Ora, no Corpus Hippocraticum há um tratado, intitulado A natureza do homem, que codifica de modo paradigmático essa doutrina. Os antigos consideravam-no como sendo de Hipócrates, mas parece que o autor foi Políbio, genro de Hipócrates. Por outro lado, a rígida sistematização desse tratado sobre A natureza do homem não se coaduna com o conteúdo de A medicina antiga. Na realidade, tudo o que Hipócrates dizia em A medicina antiga precisava ser completado teoricamente com um esquema geral que fornecesse os quadros dentro dos quais se deveria ordenar a experiência médica. Hipócrates havia falado de “humores”, mas sem definir sistematicamente o seu número e as suas qualidade. Também havia falado da influência do quente, do frio e das estações, como vimos, mas apenas como coordenadas ambientais. Políbio combinou a doutrina das quatro qualidades, proveniente dos médicos itálicos, com as doutrinas hipocráticas oportunamente desenvolvidas, compondo o seguinte quadro: a natureza do corpo humano é constituída por sangue, fleuma, bile amarela e bile negra; o homem está “sadio” quando esses humores estão “reciprocamente bem temperados por propriedade e quantidade” e a mistura é completa; entretanto, está “doente” quando “há excesso ou carência deles” ou quando falte aquela condição de “bem temperados”; aos humores correspondem as quatro estações, bem como quente e frio, seco e úmido.

A figura [de capa desta postagem] ilustra bem esses conceitos, com algumas explicitações posteriores (o primeiro círculo representa os elementos de origem itálica, o segundo as qualidades correspondentes, o terceiro os humores, o quarto as estações correspondentes e afins; os últimos dois círculos representam os temperamentos do homem e as suas relativas predisposições para as doenças; poder-se-ia também acrescentar as correspondentes fases da vida do homem, em si mesmas, mas elas são óbvias, devido à perfeita coincidência com as estações).

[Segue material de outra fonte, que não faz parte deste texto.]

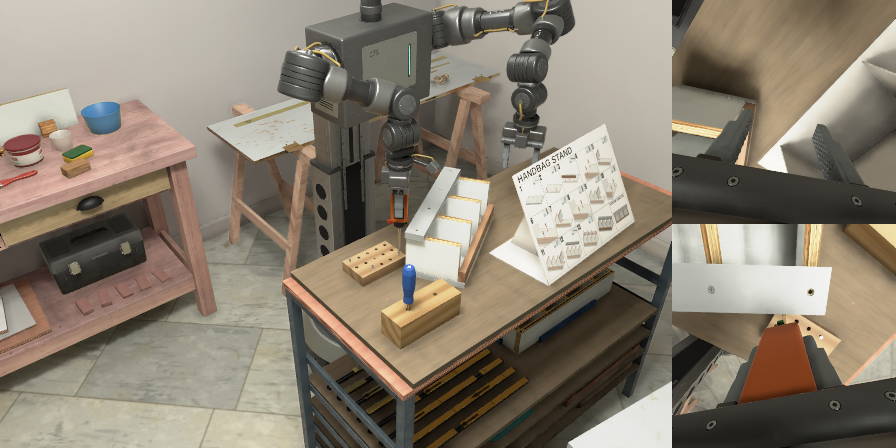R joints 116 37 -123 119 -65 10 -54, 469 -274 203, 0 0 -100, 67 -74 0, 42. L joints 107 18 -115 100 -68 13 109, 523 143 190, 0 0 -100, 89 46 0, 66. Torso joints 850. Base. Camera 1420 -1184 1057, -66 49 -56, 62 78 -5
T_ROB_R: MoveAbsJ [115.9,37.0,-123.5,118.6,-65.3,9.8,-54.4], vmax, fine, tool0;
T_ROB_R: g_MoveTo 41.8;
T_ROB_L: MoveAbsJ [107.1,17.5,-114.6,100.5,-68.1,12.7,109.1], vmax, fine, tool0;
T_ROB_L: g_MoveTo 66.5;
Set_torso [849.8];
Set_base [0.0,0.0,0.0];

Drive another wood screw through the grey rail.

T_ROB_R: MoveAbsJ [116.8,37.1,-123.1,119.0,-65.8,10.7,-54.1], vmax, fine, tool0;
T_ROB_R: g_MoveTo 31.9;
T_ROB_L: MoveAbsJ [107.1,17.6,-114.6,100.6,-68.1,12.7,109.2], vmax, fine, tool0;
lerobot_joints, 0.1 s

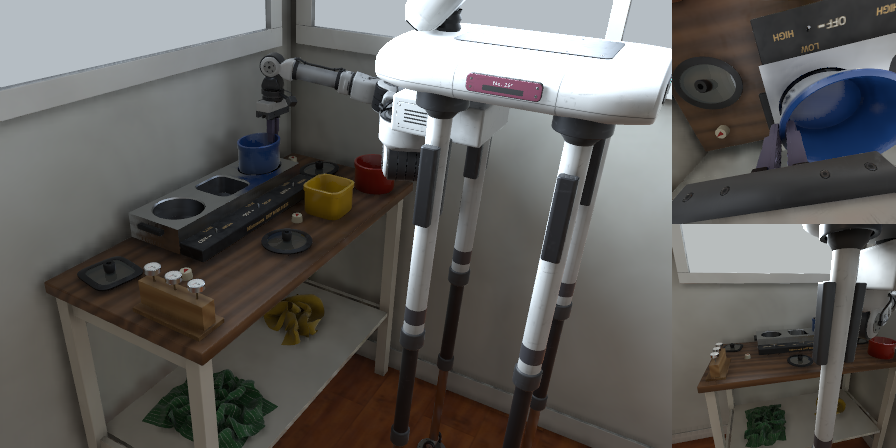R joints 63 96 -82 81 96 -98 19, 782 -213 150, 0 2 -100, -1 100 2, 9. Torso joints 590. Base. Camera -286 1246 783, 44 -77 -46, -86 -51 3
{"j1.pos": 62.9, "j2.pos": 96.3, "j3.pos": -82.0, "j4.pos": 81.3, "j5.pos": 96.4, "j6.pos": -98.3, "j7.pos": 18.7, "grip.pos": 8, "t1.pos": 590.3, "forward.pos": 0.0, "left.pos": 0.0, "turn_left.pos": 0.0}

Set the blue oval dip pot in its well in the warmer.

Esse claro esquema, que conciliava instâncias opostas, e a lúcida síntese das doutrinas médicas nele baseada garantiram um imenso sucesso ao tratado. Galeno iria defender a autenticidade hipocrática do conteúdo desse texto e o completaria com uma elaborada doutrina dos “temperamentos”, de sorte que o esquema manteve-se como uma pedra de toque na história da medicina e um ponto de referência durante dois milênios.